Pension News

PenCom’s Comments on the two Bills to Amend the Pension Reform Act 2014, a Special Publication by PenCom

The National Pension Commission (PenCom) participated at a public hearing organized by the House of Representatives Committee on Pensions on two Bills aimed at amending the Pension Reform Act (PRA) 2014.

The Public Hearing, which held on February 21, 2022 at Abuja, was attended by several stakeholders including pension operators, the Nigeria Police Force (NPF) and Labour, amongst others. The PenCom Management Team was led by its Director General, Mrs. Aisha Dahir- Umar.

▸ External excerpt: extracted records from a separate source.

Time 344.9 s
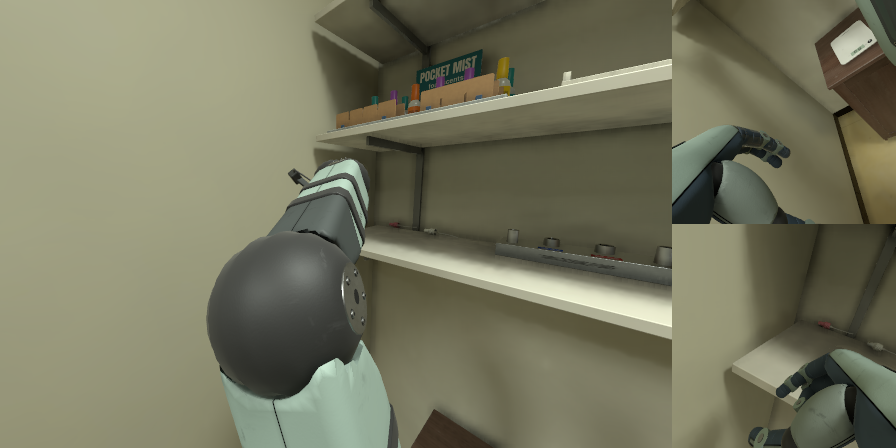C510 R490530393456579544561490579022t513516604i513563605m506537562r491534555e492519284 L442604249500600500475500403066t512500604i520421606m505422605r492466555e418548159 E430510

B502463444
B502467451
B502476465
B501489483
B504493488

The Committee sought and collated stakeholders’ positions on a Bill for an Act to exempt the NPF from the Contributory Pension Scheme (CPS) and a Bill for an Act to further amend the PRA 2014 to, among other things, provide for a retiree to withdraw a lump sum of at least 75 percent from the Retirement Savings Account (RSA) and to criminalize undue delay in the payment of pension and for related matters.

Declaring the Public Hearing open, the Speaker of the House of Representatives, Femi Gbajabiamila, said the expectation was that the two bills would lead to critical interventions to improve the welfare of retirees and enhance the pension industry. Represented by the Deputy Leader of the House, Peter Akpatason, the Speaker reiterated the House of Representatives’ commitment to the welfare of retirees.

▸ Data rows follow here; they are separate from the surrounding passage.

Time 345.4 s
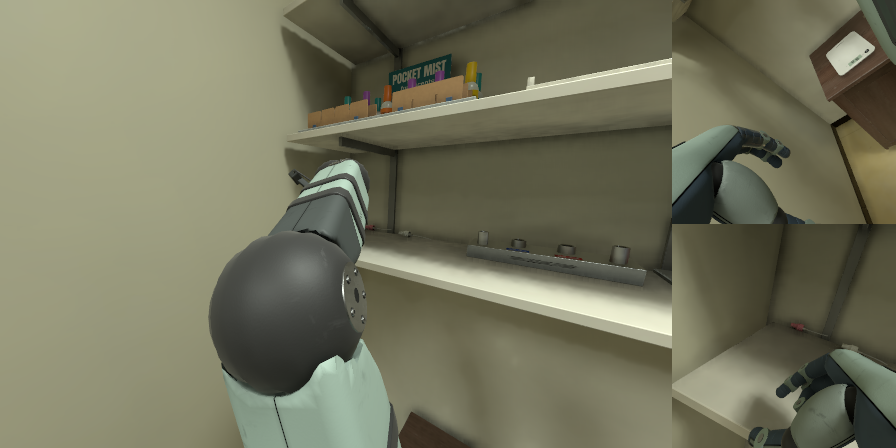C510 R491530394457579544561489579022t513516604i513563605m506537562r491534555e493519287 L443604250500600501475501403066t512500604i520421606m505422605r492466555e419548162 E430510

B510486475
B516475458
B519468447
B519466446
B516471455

It is noteworthy that the proposal to exempt the personnel of the Nigeria Police Force has been a recurring proposal which featured since the 6th National Assembly and declined on all previous occasions.

Since the main reason for the agitation appears to be low pensions at retirement, the PRA 2014 has mitigating provisions such that it allows an employer to pay additional benefits to the employees upon retirement. Therefore, the Federal Government may decide to provide any additional payment such as gratuity to retiring Police personnel.

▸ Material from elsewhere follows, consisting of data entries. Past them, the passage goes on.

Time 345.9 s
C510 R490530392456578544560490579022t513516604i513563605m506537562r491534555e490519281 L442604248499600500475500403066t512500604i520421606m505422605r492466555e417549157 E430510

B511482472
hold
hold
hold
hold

In a submission to the Committee, PenCom noted that the Federal Government issued a White Paper on the Report of the Presidential Committee on the Restructuring and Rationalization of Federal Government Parastatals, Commissions and Agencies accepting the Committee’s recommendation that the practice whereby certain categories of retirees were opting out of the CPS should be stopped. The Federal Government also noted that it would be unable to sustain pension payment under the Defined Benefits Pension Scheme and directed no further exemptions from the CPS aside the Military and intelligence services which were already exempted from CPS by virtue of Section 5 of the PRA 2014.

PenCom also noted that exemption of the personnel of the NPF would imply additional financial burden on the Federal Government by way of unsustainable pension obligations. An actuarial valuation revealed that the retirement benefits (pension and gratuity) liability of these personnel under the defunct Defined Benefits Scheme would amount to about N1.84 trillion. This liability is expected to significantly increase with the proposed yearly recruitment of 10,000 personnel into the police force.

The exemption of NPF from the CPS would also disrupt the Federal Government’s fiscal policy and financial system stability. Instructively, about 63 percent of the over N13 Trillion pension funds are invested in Federal Government securities. Exempting the NPF would therefore, result in material divestment before maturity with attendant ripple effects on the finances of Government and the entire financial system. The foregoing are amongst several other negative implications of the proposed exemption.

PenCom however, supported the resolution of issues noted by the NPF under the ambit of the PRA 2014. It called for the implementation of the upward review of the rate of Pension Contributions for Police Personnel, which was increased by Section 4(1) of the PRA 2014 from a minimum of 15 percent to a minimum of 18 percent of the employee’s monthly emolument.

The Contribution Rate stipulated under Section 4(1) of the PRA 2014 is only a legal minimum, which can be enhanced through Collective Agreement between employer and employees. An employer may also elect to bear the full burden of contributions.

Thus, if the current contribution rate of 10 percent payable by the employer (FGN) is inadequate for the Police personnel, the Government may consider increasing the employer portion of the pension contribution to a more sustainable level.

In their presentations, the Nigeria Labor Congress (NLC) and the Pension Fund Operators Association of Nigeria (PenOp) objected to the two Bills. They argued that the Bills, if passed into law, would erode the gains of pension reforms in Nigeria and cause more challenges for retirees.

The NLC President, who was represented at the Public Hearing by the Head of International Relations, Uche Ekwe, said exemption of the personnel of the NPF would imply additional financial burden on the Federal Government by way of unsustainable pension obligations. It opined that the Federal Government may not be able to provide for the additional liability in the national budget, which is hardly sufficient to fund other commitments, including healthcare and social security.

However, the Inspector General of Police, Usman Baba Alkali, represented by Deputy Inspector General of Police, Sanusi Lemu, supported the Bill for the exemption of the NPF from the CPS.

Similarly, the Chief Executive Officer of the Pension Fund Operators Association of Nigeria (PenOp), Oguche Agudah, said the Bills would take Nigeria back to the dark ages before the pension reforms when retirees had to depend on a defined benefit system where the federal government paid monthly pensions to retirees directly from its coffers.